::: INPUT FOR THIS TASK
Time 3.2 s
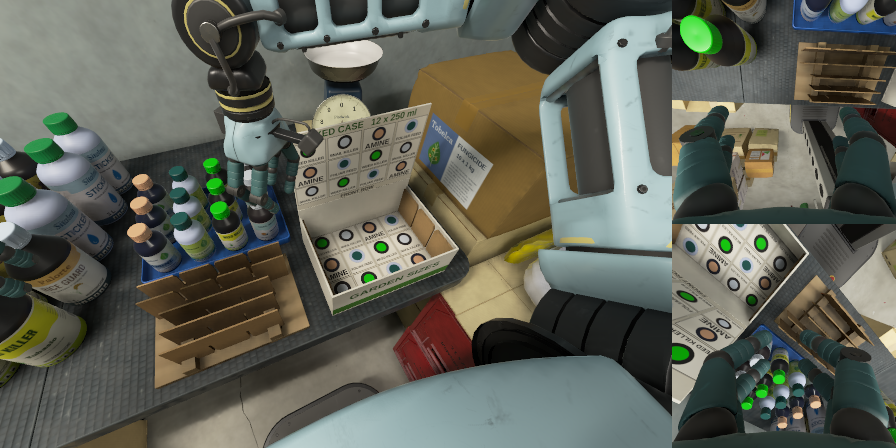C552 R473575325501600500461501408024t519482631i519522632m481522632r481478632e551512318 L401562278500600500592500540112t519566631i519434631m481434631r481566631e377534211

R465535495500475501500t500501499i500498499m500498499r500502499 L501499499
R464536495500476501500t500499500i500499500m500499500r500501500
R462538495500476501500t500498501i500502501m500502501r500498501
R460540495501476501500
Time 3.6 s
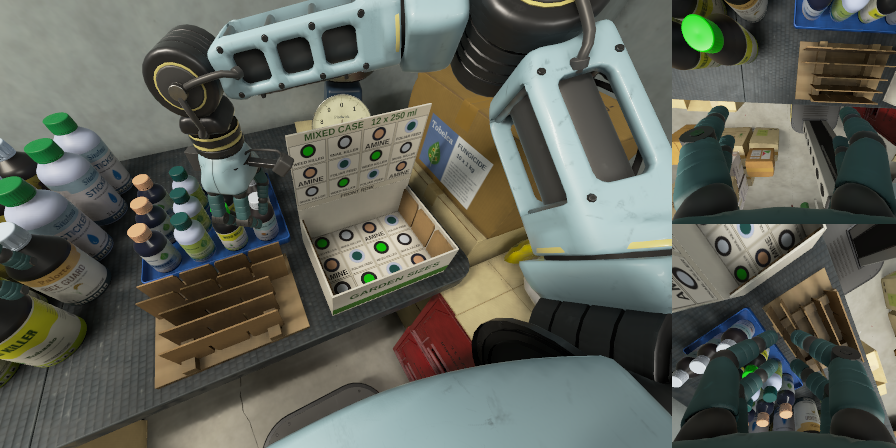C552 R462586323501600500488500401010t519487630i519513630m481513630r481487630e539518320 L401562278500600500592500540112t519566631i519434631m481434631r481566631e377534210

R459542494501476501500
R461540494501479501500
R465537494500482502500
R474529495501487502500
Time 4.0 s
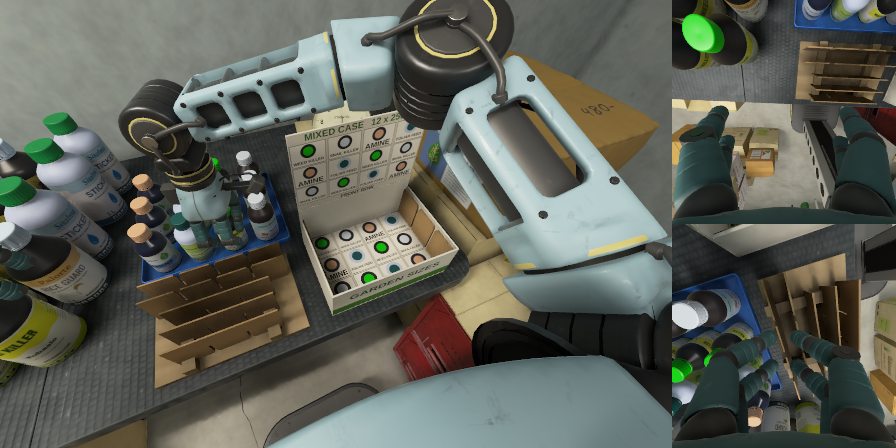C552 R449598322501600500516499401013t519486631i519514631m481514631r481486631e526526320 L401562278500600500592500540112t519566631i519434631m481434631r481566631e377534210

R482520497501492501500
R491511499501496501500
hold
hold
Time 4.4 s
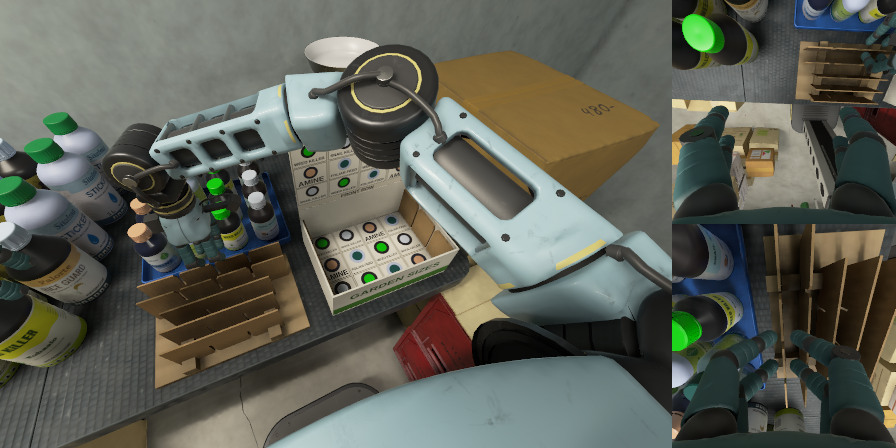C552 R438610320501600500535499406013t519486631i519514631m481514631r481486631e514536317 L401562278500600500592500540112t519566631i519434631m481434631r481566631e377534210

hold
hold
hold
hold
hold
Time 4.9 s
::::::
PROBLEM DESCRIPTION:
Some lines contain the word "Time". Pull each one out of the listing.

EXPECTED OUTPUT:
Time 3.2 s
Time 3.6 s
Time 4.0 s
Time 4.4 s
Time 4.9 s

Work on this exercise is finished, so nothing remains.